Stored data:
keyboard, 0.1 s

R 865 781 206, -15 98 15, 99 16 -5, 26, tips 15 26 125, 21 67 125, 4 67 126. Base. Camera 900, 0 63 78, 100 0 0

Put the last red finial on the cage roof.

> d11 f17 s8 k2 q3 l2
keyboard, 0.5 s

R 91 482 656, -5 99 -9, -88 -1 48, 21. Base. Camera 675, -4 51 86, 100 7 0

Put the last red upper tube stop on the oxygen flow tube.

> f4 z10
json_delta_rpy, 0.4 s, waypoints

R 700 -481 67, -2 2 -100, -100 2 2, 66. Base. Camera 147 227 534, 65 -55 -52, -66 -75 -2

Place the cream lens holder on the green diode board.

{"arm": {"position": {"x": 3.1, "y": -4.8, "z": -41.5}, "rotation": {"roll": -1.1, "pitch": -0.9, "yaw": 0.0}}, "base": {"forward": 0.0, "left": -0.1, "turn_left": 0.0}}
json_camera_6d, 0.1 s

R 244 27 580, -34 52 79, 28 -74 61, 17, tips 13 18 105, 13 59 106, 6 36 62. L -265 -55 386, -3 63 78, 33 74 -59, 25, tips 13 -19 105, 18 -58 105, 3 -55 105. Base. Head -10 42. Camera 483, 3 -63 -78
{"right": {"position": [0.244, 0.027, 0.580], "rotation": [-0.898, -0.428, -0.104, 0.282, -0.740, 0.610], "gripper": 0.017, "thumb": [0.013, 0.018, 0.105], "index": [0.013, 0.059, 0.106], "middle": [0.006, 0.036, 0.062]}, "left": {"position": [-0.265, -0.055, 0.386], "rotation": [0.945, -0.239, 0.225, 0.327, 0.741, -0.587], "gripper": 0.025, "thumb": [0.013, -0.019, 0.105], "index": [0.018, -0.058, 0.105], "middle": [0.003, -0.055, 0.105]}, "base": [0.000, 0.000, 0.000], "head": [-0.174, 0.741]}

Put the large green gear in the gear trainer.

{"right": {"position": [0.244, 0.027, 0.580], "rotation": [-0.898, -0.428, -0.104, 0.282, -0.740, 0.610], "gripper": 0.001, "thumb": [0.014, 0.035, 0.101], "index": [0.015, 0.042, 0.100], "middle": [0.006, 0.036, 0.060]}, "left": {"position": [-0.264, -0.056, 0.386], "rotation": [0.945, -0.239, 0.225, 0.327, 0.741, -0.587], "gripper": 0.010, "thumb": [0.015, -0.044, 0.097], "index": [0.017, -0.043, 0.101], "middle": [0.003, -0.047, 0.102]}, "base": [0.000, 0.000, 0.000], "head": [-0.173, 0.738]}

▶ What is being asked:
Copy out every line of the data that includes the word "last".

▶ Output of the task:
Put the last red finial on the cage roof.
Put the last red upper tube stop on the oxygen flow tube.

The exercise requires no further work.